Posey’s amendments failed, despite support from more than half of House Republicans.

Risk to taxpayers?

Like many residents along the Florida East Coast Railway corridor, Posey is understandably insistent that All Aboard Florida first complete an environmental impact study that covers noise, safety, pollution and wildlife.

Let the record refelct that the congressman from Brevard and Indian River counties stood up for those interests — our only interests, considering that the trains won’t stop in either county.

Fortunately, All Aboard Florida’s agreement with the Department of Transportation bars it from spending any bond money until 45 days after it completes the environmental process.

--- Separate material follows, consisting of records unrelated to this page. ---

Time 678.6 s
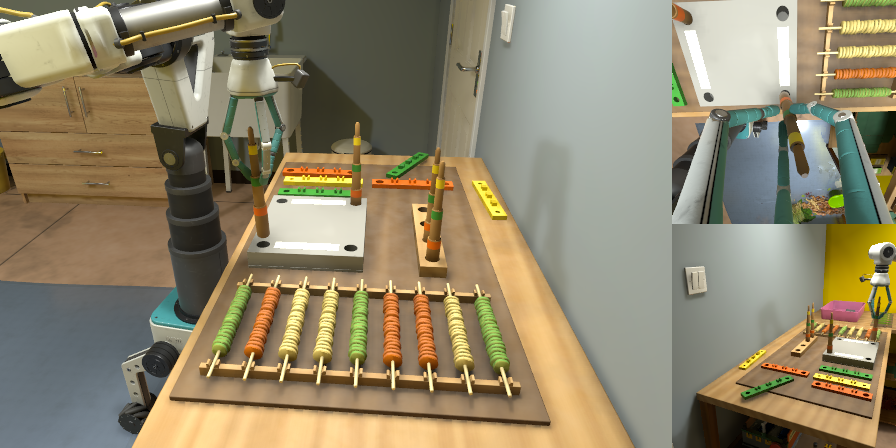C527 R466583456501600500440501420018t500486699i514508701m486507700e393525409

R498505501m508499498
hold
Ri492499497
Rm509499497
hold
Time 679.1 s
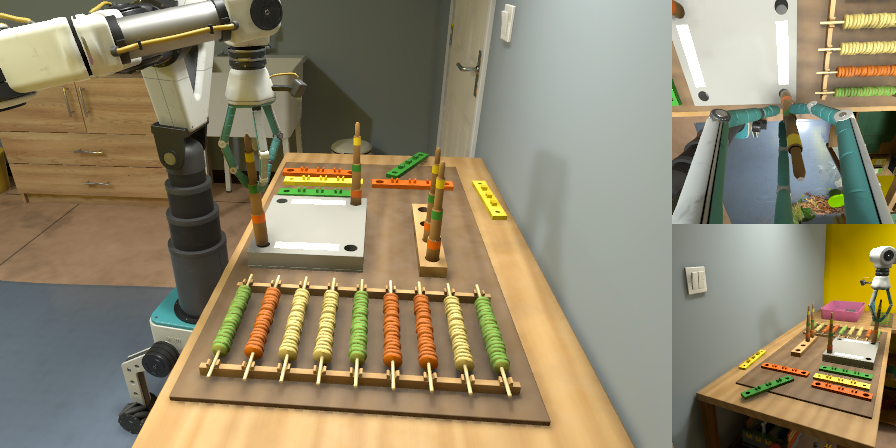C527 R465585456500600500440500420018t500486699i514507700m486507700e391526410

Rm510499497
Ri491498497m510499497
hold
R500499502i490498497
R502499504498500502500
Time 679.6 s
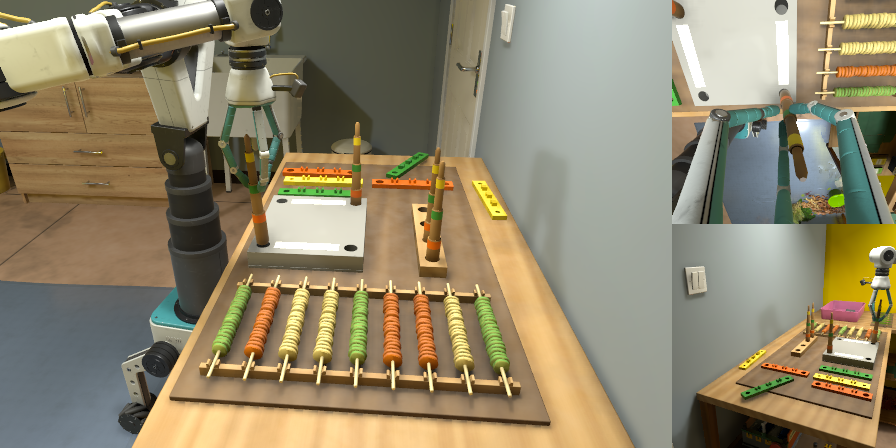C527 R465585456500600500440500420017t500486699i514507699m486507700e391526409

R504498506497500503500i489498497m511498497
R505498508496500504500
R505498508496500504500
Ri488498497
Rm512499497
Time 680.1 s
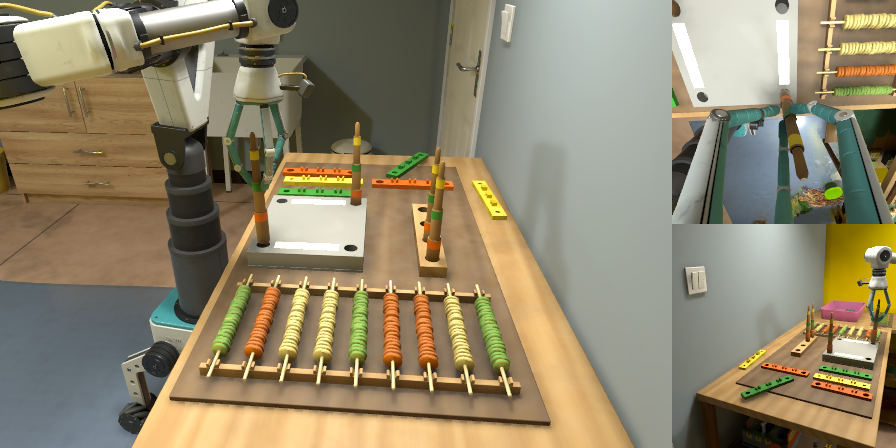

As for the financial risk to taxpayers, Posey and activist groups have harkened to deficit-running Amtrak while spinning the lack of tax revenue from bonds as a “cost” to paint a scarier picture politically.

Whether trains make a profit is the company’s problem, not ours.

Private investors, not taxpayers, will buy the $1.7 billion in bonds. The bonds are not guaranteed by any government. They will not increase public debt. All Aboard Florida will get no operating subsidy.

“Nowhere in this project are we taking free taxpayer dollars,” Roberts said. “But you can’t do a project like this without government being involved.”